Phishing Without a Password: How Attackers Hijacked Microsoft 365’s Direct Send

hi. buckle up. we’re talking about emails that look like they came from your coworker, were sent through your own domain, and landed right inside your users’ inboxes…

…without a single login, compromised account, or auth token.
this ain’t magic. this is Microsoft 365 Direct Send — and it just got weaponized.

what’s Direct Send anyway?

it’s a legit M365 feature. sounds innocent:
“send email directly from a local app or device through your tenant’s smart host.”

like: your scanner → sends PDF to your inbox. or your fax machine, if you still live in 2003.

how it works:

  • anyone who knows your domain can guess your smart-host pattern
    (e.g. your-company-com.mail.protection.outlook.com)

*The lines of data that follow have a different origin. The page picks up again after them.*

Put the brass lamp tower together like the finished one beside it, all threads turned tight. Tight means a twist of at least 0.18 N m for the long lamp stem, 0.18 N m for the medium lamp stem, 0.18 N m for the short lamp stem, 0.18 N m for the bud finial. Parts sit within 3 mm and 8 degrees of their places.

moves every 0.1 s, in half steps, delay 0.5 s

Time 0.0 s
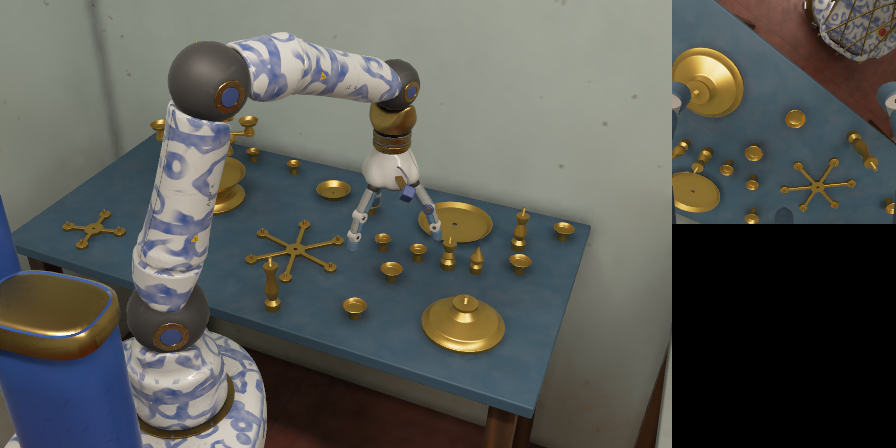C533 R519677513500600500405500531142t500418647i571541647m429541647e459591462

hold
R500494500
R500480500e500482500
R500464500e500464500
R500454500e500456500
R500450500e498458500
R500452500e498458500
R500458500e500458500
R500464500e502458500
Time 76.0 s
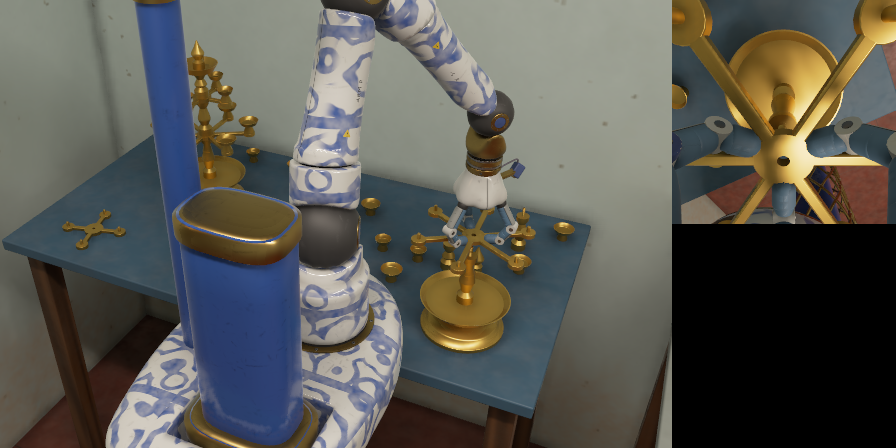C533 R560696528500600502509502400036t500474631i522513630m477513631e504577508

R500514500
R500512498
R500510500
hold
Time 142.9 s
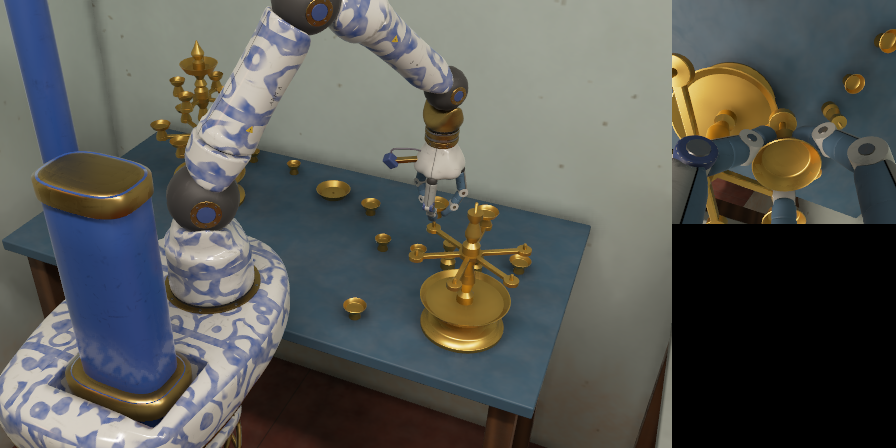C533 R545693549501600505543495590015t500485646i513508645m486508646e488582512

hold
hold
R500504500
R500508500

  • and then: send mail through your tenant’s SMTP relay

  • as long as it’s to a valid recipient — it goes through

  • no login. no token. no OAuth. just SMTP and vibes.

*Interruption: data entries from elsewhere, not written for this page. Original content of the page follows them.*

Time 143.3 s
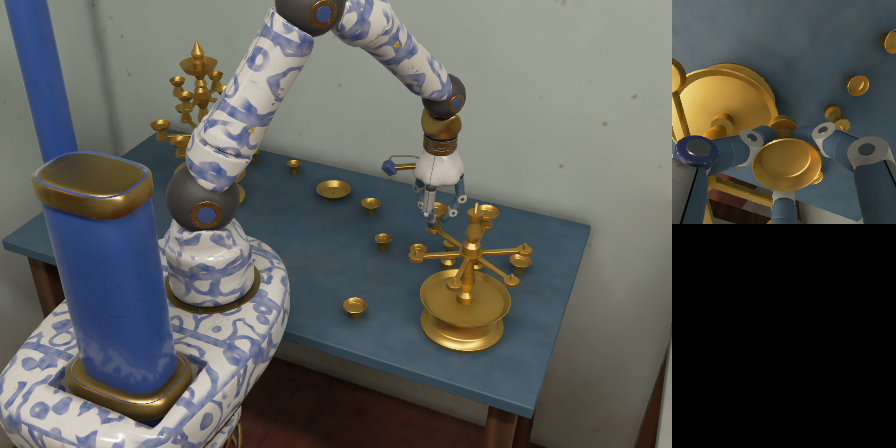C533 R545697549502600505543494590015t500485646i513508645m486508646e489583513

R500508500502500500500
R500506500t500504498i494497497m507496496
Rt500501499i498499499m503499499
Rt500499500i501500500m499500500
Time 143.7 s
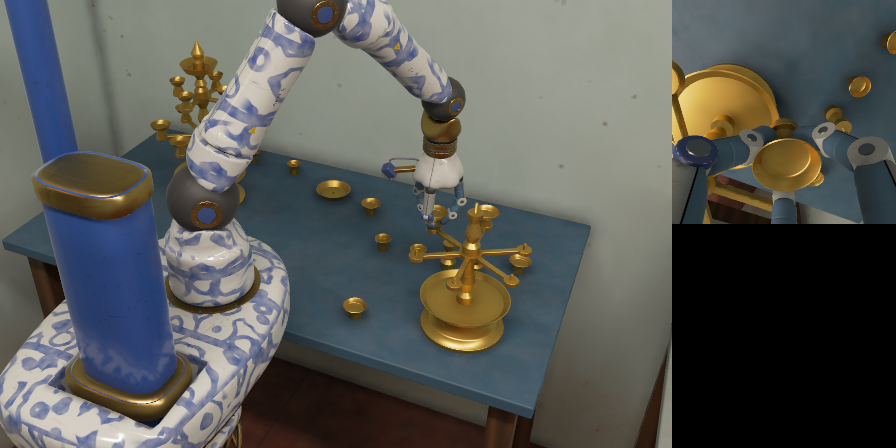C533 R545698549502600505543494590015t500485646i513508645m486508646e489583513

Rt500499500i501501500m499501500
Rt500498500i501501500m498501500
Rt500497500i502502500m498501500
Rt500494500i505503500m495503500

enter the exploit: phishing-as-a-service

Varonis Threat Labs found it in May 2025:
a phishing campaign targeting 70+ orgs, mostly US-based, mostly financial, engineering, health & insurance.

attackers used:

  • PowerShell + SMTP

  • external IPs from Ukraine (139.28.36[.]230)

  • smart-hosts like acme-corp-com.mail.protection.outlook.com

they spoofed internal users using M365’s own infra. mails passed through internal routing. and they looked native.

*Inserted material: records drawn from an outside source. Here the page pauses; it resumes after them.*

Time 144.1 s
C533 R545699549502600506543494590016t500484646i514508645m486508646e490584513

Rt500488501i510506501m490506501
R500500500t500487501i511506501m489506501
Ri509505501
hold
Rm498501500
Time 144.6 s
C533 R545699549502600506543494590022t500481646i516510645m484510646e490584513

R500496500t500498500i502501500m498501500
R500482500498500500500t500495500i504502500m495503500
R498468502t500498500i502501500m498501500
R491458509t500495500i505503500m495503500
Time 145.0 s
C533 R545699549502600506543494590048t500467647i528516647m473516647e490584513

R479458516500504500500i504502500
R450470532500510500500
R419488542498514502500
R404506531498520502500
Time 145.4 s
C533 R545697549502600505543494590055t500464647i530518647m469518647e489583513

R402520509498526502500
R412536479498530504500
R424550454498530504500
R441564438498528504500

📎 email body: fake voicemail alert
📎 attachment: PDF with a QR code
📎 scan it? → M365 login page clone with a credential harvester

Microsoft’s filters? they watched it happen

you’d think SPF, DKIM, DMARC would help, right?
nope.

📎 SPF failed
📎 DKIM? none
📎 DMARC? nope
📎 verdict? delivered anyway — since it came from your own smart host

🙃 Direct Send has no sender auth by design
it assumes the person sending knows what they’re doing
(surprise: they didn’t)

what to do before your domain sends malware to your CEO

✅ disable Direct Send unless you’re using it and actually need it
admin center → mail flow → connectors → block unauthenticated relay

✅ set strict DMARC policy
p=reject isn’t optional anymore

✅ audit all inbound headers for:

  • mismatch between IP and domain

  • use of smart-host IPs from unknown networks

  • no DKIM / SPF alignment

✅ lock down SPF to static IPs and block catch-all includes

✅ enable MFA on all accounts, even low-priv apps

📎 Microsoft’s official guidance:
https://learn.microsoft.com/en-us/exchange/mail-flow-best-practices/how-to-set-up-a-multifunction-device-or-application-to-send-email-using-microsoft-365-or-office-365#direct-send-send-mail-directly-from-your-device-or-application-to-microsoft-365-or-office-365


IOC time: what’s out there right now?

📎 IPs used:

  • 139.28.36[.]230

  • others in that subnet

📎 domains:

  • fake voicemail senders from spoofed internal identities

  • target-specific pages hosted on external compromised infra

Varonis shared a full IOC list here:
https://www.varonis.com/blog/direct-send-exploit

TL;DR: when Microsoft sends phishing on your behalf

this isn’t a “bad Microsoft” story.
this is a “misused feature built for sysadmins, not for attackers” story.

Direct Send was made for convenience. but now?
it’s a backdoor with a smiley face.
no login. no creds. just SMTP packets and QR scams.

your mail gateway won’t see it. your EOP filters might not catch it.
but your users? they’ll click. because it looks internal.

and that’s how phishing just leveled up.